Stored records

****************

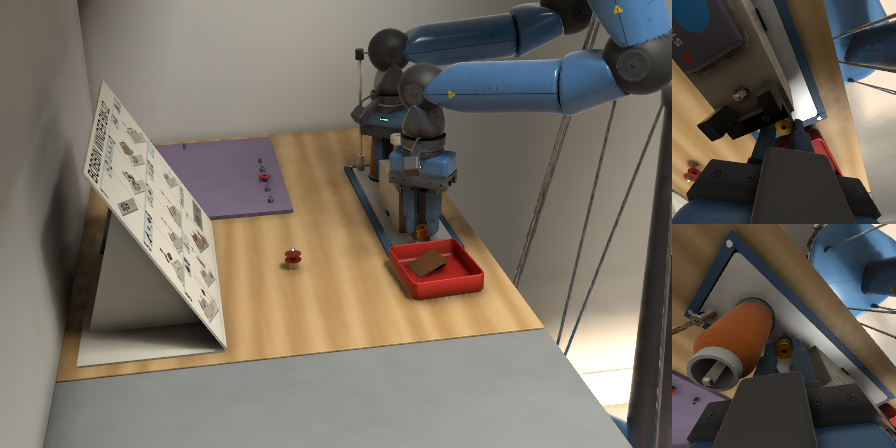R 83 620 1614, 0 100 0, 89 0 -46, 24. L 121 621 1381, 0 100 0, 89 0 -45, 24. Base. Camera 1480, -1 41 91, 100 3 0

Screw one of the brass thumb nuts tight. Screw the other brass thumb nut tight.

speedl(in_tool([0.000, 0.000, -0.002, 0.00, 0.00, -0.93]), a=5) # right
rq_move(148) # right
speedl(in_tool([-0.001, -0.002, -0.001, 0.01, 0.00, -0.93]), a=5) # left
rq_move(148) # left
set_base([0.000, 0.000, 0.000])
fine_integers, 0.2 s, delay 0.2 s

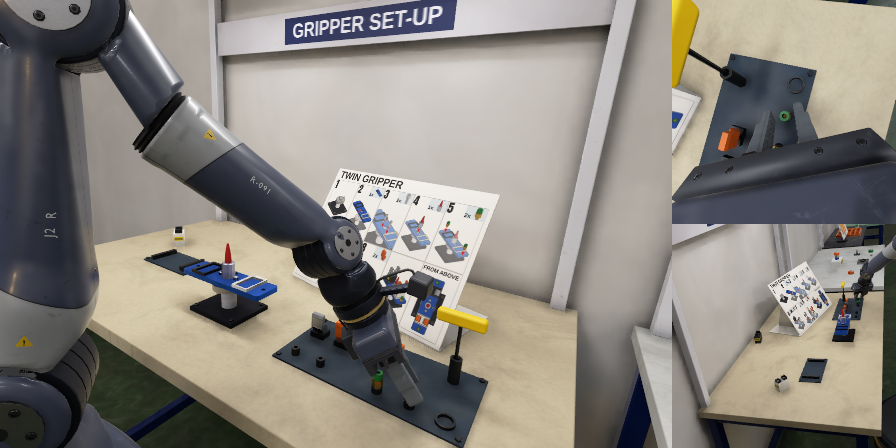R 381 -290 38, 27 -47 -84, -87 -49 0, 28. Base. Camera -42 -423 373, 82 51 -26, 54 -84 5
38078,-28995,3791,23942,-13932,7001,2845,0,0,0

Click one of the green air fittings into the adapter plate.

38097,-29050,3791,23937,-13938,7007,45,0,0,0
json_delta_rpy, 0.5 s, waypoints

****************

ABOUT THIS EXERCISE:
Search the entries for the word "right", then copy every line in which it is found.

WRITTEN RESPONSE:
speedl(in_tool([0.000, 0.000, -0.002, 0.00, 0.00, -0.93]), a=5) # right
rq_move(148) # right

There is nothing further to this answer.